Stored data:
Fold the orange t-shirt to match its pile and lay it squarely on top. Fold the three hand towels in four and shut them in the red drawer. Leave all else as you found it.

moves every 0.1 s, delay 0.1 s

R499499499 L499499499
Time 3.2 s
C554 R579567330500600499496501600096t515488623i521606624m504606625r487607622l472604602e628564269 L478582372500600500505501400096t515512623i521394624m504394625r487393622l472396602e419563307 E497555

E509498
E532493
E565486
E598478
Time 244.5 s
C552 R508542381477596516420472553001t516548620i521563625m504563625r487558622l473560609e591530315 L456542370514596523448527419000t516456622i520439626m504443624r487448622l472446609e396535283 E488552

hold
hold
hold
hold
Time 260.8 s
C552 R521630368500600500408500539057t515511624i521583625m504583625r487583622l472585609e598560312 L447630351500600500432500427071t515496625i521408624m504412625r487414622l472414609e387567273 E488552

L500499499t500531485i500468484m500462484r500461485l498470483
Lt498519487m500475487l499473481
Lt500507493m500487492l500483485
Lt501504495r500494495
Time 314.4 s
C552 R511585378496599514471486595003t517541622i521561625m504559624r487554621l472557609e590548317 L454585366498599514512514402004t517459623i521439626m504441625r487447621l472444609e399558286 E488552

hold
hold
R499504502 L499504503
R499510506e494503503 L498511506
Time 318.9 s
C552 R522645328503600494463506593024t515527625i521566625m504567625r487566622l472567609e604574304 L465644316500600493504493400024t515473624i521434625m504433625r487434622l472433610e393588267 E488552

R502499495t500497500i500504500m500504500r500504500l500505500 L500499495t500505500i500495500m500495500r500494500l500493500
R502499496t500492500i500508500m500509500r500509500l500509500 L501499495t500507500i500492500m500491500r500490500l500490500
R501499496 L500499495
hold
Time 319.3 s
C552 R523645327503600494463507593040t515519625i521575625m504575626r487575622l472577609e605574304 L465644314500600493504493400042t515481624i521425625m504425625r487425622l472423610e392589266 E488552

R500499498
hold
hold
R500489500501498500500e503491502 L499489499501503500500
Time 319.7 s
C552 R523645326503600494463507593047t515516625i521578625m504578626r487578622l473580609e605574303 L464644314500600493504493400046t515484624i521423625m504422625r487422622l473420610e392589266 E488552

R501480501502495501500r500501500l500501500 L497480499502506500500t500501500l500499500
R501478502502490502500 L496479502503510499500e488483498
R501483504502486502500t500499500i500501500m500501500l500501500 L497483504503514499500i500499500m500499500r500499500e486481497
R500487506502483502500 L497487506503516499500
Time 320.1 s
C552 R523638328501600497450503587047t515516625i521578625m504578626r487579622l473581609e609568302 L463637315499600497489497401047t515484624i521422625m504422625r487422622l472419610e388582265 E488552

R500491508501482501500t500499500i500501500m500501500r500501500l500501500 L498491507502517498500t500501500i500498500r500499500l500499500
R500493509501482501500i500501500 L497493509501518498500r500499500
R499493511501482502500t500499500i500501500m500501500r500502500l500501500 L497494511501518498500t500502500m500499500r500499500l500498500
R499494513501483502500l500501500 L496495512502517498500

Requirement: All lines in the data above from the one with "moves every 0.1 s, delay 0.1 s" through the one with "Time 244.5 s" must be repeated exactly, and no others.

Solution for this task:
moves every 0.1 s, delay 0.1 s

R499499499 L499499499
Time 3.2 s
C554 R579567330500600499496501600096t515488623i521606624m504606625r487607622l472604602e628564269 L478582372500600500505501400096t515512623i521394624m504394625r487393622l472396602e419563307 E497555

E509498
E532493
E565486
E598478
Time 244.5 s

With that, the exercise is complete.